Pulmonary Abnormalities on High-Resolution CT Demonstrate More Rapid Decline Than FEV1 in Adults With Cystic Fibrosis

Pulmonary Abnormalities on High-Resolution CT Demonstrate More Rapid Decline Than FEV1 in Adults With Cystic FibrosisCystic fibrosis (CF) is the most common autosomal recessive inherited disorder in whites, with a prevalence of 1 in 1,461 births in the Irish population. By the later teenage years, significant irreversible lung damage has occurred in many patients. The majority die of recurrent respiratory sepsis and respiratory failure in adulthood.
Spirometry, particularly FEV1, is used as a marker of lung disease because of its reproducibility and accuracy as an outcome surrogate. It is well known that spirometry results decline as lung disease progresses.
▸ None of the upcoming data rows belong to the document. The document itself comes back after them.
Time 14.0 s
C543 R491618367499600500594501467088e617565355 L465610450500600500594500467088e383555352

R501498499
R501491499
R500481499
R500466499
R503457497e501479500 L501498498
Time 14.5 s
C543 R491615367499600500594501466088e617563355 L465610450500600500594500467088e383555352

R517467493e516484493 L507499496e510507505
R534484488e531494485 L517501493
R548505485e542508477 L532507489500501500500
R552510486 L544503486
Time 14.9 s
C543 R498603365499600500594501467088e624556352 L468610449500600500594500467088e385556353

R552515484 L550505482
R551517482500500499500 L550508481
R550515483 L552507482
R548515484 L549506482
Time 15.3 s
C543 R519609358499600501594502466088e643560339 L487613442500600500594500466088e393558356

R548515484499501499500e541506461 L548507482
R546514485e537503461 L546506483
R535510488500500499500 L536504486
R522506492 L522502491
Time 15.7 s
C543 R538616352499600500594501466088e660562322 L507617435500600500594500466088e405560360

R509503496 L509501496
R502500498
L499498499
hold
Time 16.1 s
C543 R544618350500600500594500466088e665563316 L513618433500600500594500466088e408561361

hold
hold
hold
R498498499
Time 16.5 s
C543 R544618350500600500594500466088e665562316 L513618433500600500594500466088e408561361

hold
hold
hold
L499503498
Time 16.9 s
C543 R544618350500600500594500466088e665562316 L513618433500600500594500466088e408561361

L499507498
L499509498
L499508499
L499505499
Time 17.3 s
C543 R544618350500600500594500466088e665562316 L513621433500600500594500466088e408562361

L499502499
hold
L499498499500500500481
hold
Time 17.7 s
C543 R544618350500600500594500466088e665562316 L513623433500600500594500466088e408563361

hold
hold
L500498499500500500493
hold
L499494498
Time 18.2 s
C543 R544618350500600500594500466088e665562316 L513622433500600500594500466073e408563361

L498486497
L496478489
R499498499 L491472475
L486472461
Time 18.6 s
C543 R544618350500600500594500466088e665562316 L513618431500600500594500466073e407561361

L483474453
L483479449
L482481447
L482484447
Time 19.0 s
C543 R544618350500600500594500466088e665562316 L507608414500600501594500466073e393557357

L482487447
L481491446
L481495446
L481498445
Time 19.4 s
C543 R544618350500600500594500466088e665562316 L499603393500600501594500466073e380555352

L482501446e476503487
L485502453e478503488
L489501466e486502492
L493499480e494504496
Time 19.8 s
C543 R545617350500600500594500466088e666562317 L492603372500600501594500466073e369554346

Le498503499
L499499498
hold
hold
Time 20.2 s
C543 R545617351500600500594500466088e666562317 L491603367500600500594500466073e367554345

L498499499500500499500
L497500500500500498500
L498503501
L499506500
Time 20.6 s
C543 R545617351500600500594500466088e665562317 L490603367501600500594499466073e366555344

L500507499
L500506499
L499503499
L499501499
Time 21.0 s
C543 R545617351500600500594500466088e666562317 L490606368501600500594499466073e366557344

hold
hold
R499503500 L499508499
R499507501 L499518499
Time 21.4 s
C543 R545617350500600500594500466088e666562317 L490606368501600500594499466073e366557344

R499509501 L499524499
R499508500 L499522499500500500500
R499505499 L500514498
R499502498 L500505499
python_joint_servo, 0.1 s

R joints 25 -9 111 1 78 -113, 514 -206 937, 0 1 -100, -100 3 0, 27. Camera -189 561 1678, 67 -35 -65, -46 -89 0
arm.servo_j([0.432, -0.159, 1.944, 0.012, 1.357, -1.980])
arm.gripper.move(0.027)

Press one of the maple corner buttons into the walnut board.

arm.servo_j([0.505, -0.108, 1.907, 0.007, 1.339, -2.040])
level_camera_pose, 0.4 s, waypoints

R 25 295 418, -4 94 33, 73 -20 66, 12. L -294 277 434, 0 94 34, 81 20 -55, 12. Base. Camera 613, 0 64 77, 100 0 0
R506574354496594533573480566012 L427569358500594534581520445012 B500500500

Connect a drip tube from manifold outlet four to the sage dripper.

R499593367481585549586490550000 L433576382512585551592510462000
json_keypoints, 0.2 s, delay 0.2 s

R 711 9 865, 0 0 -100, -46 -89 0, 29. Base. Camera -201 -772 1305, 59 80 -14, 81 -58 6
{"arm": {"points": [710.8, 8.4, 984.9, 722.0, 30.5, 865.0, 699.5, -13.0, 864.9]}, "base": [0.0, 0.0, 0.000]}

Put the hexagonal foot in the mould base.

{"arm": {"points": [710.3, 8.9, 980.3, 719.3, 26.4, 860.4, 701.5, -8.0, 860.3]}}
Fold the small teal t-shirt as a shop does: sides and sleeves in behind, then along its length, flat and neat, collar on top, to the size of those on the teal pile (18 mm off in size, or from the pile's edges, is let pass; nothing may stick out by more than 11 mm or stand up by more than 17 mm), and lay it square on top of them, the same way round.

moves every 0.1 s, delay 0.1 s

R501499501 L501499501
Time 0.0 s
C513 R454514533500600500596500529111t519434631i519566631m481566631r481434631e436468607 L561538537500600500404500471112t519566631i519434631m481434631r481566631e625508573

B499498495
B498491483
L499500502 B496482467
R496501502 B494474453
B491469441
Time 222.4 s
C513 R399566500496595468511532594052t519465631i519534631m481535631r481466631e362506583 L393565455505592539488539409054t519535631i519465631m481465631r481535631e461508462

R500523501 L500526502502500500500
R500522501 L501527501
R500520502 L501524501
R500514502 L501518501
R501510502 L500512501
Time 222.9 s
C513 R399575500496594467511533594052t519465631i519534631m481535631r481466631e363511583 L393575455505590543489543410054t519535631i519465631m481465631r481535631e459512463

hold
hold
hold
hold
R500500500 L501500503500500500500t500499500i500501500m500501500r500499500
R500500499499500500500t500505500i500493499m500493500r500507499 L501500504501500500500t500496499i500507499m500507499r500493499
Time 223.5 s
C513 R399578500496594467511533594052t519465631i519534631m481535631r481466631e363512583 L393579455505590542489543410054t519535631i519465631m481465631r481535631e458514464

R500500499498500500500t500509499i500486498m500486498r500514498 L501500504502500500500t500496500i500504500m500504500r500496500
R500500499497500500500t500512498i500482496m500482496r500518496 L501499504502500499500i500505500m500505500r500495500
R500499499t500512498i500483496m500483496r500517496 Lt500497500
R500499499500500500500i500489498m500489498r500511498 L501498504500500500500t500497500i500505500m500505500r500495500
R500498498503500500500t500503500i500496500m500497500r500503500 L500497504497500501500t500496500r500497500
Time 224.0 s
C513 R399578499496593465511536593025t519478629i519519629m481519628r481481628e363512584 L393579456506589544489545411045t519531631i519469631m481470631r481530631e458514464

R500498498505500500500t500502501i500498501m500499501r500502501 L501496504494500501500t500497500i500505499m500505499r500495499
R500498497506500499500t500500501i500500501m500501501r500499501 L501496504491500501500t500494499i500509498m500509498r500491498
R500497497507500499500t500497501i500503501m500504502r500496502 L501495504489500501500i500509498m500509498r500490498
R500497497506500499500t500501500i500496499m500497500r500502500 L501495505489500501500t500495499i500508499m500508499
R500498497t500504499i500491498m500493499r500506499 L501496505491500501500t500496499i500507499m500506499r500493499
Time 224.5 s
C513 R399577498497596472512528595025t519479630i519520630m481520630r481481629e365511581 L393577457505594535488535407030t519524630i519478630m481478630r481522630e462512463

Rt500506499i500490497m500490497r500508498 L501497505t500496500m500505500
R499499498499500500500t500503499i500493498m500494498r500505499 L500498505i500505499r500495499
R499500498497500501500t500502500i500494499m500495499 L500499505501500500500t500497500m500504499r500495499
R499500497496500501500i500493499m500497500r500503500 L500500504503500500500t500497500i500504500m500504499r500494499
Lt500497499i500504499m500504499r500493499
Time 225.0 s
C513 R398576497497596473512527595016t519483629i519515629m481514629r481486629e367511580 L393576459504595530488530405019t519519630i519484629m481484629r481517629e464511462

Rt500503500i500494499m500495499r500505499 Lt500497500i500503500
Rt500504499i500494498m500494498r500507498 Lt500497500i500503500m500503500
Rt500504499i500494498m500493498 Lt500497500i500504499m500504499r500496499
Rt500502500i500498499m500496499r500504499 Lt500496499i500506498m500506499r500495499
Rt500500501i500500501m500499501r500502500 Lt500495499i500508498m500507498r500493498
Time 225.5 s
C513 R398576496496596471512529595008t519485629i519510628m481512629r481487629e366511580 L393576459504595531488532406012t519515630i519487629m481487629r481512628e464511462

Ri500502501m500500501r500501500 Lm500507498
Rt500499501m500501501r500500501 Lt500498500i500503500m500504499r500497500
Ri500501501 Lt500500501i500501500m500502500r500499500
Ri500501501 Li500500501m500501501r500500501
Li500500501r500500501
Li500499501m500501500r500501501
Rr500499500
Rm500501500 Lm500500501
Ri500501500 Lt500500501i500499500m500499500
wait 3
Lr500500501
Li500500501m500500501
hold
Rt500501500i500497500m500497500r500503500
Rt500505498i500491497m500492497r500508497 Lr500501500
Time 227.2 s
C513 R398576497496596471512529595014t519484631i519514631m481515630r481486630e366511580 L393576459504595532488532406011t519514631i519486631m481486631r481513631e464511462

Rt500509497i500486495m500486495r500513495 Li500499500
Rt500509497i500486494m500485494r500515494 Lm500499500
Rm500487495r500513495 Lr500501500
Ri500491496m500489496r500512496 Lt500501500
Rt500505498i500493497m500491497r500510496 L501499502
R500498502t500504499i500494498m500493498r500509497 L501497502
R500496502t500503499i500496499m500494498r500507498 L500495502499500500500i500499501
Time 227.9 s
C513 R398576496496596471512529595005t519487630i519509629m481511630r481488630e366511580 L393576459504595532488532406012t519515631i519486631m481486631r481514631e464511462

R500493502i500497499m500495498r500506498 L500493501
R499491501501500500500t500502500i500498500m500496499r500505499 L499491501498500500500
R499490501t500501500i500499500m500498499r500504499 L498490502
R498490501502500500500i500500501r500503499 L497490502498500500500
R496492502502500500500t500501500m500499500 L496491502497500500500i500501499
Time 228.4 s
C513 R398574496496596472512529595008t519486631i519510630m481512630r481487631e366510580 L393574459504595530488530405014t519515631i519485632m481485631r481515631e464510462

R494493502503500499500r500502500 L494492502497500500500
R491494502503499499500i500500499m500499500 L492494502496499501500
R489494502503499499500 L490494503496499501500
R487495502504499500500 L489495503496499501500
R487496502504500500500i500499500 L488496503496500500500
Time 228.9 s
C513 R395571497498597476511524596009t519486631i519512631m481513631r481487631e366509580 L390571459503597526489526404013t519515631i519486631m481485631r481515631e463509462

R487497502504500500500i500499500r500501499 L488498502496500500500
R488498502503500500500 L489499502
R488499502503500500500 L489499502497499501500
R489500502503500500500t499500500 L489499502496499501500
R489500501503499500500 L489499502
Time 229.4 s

In a thought-provoking article, de Jong et al showed that the rate of decline in high-resolution CT (HRCT) appearances was more significant than the rate of decline in spirometry results in children, and this has been confirmed by others. More recently, further novel work has shown that several HRCT abnormalities decline at a faster rate than FEV1 in adults. As a result, proposals for the use of HRCT as an outcome surrogate have been suggested.” In this regard, a combined HRCT/ spirometric score has been shown to be a sensitive marker in detecting treatment effects. More recently, HRCT has been shown to correlate with the number of respiratory exacerbations in children over time.
In adults with CF, the rate of change in spirometry is well documented, but the rate of change in HRCT abnormalities has only been described in a single study. Since adults generally have more progressive lung function impairment than children, we hypothesized that the rate of decline in lung spirometry in this age group would be similar or worse than the rate of decline in HRCT abnormalities. The aim of this study was to compare the rates of change in HRCT and clinical measurements over a significant time period in an adult cohort of patients with CF.
Since 1997, all adult patients undergo elective HRCT every 18 to 24 months as part of scheduled long-term patient assessment at the Irish National Referral Centre for Adult CF. Patients > 16 years old from the entire country are referred to the center for multidisciplinary care. The number of patients attending our center has steadily increased from 1997 (approximately 170 patients) to 2005 (approximately 250 patients) as treatment has become more centralized and life expectancy continues to improve.